Project description:Dietary protein intake is important for skeletal muscle protein synthesis. In this study, we investigated the differential effect of protein sources on hypertrophy of plantaris muscle induced by surgical ablation of gastrocnemius and soleus muscles. Six-week old mice were fed diets containing caseinate, whey, or soy as protein sources for 2 weeks. Plantaris muscle hypertrophy was induced by a unilateral ablation of synergistic muscles after a week.
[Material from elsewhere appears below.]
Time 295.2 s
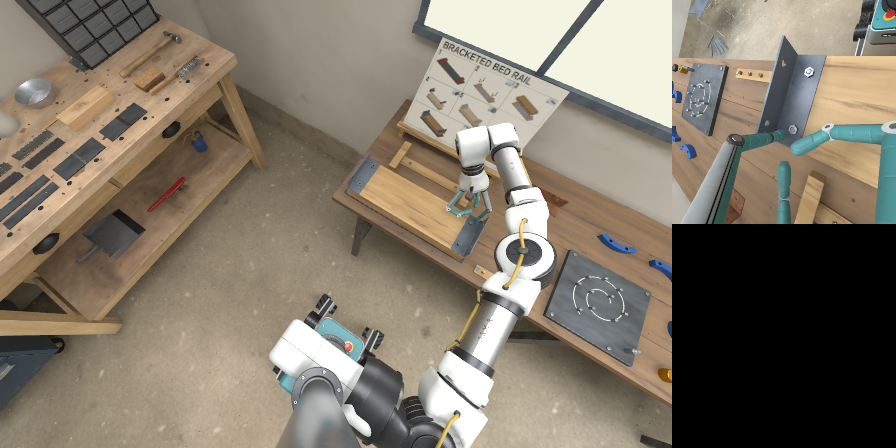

Food intake of soy protein-fed mice was higher than that of caseinate and whey-fed mice, resulting in higher body and fat weights. Plantaris muscle weight in sham-operated mice was not different across the groups. Overload-operated plantaris muscle weight and increased ratio of overloaded muscle to sham-operated muscle weights were higher in caseinate-fed mice than in whey- and soy protein-fed mice, suggesting caseinate as a promising protein source for muscle hypertrophy.